Chair: Clete Kushida (United States)
Chair: Daewoo Kim (Republic of Korea)
Summary:
This session will feature a presentation on Asleep's sound-based sleep tracking technology, exploring its applications, limitations, and future developments. During the session, participants will discuss collaborative research, cooperation, and the potential of data-driven AI, while also exploring unexpected opportunities in the field.
Part 1. Sleep X AI Introduction
Our aim is to present evidence demonstrating the effectiveness and thorough validation of sound-based AI models for sleep monitoring.
Enhancing Sleep Medicine: Leveraging AI for Advanced Diagnosis and Treatment
Clete Kushida (United States)
12:45 - 12:55 (10 min)
Summary: "Sleep Meets AI in Medicine: Leveraging existing and untapped data, this union has the potential to advance sleep diagnosis and even improve sleep quality through innovative technologies.”
AI and Sleep: The Power of Sound-based Analysis for Accurate Sleep Insights
Daewoo Kim (Republic of Korea)
Seulki Park (Republic of Korea)
12:55 - 13:20 (25 min)
Summary: “We explain the connection between sleep and sound, showing AI-driven sleep analysis and our innovative sleep tracker, "SleepRoutine." We discuss efforts to overcome noise challenges, validate our tracker, and provide comparisons with other sleep trackers and performance metrics.”
Part 2. Collaborate and Innovate
We hope to explore potential collaborations for data-driven research and expand the application of our AI model to sleep medicine.
Integration of clinical and Airable data by AI to optimize treatment in sleep medicine
Claudia Pinter (Austria)
13:20 - 13:30 (10 min)
Summary: “Sleep analysis using AI to diagnose breathing disorders, including OSA , has promise for enhanced accessible and accuracy.

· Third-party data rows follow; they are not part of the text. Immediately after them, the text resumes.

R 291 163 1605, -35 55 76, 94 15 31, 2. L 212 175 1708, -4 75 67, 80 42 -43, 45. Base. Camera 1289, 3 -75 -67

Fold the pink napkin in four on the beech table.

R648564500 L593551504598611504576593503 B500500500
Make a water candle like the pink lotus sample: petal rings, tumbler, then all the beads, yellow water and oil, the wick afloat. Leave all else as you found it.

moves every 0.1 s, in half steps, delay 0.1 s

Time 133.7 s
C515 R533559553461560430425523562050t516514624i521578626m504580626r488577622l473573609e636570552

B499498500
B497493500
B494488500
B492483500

In this session the current capabilities and limitation of using AI in sleep medicine will be explored, while proposing directions to further harness this technology for optimized treatment outcomes.”

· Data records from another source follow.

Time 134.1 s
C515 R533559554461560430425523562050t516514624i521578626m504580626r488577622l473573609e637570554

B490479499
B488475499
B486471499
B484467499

Data Analysis from SleepRoutine: Exploring Korean Sleep Patterns
Ki-Young Jung (Republic of Korea)
13:30 - 13:40 (10 min)
Summary: ”We reveal the analysis of Korean users' sleep patterns using SleepRoutine data, focusing on weekday vs. weekend variations. SleepRoutine's sleep tracker allows for diverse data analysis, and we propose collaborative research opportunities.”

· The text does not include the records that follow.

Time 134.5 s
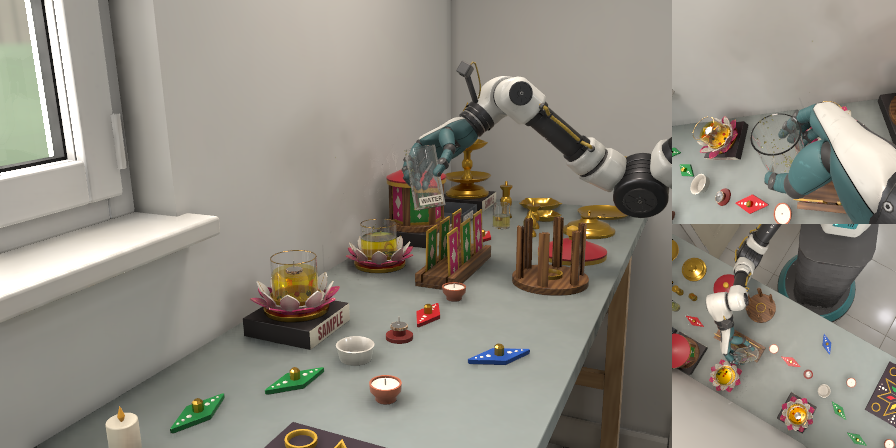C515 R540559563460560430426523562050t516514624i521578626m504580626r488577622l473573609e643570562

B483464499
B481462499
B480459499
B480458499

Collaborate and Innovate: Leveraging AI in Sleep Research and Business Ventures
Dongheon Lee (Republic of Korea)
13:40 - 14:50 (10 min)
Summary: ”This session focuses on research and business opportunities. We discuss leveraging AI for data analysis, quantifying sleep data's value, and proposing API integration in sectors like sleep tech, smart appliances, healthcare, and insurance. We also explore collaborations under the theme "Sleep and X" for enhanced user experiences and business growth.”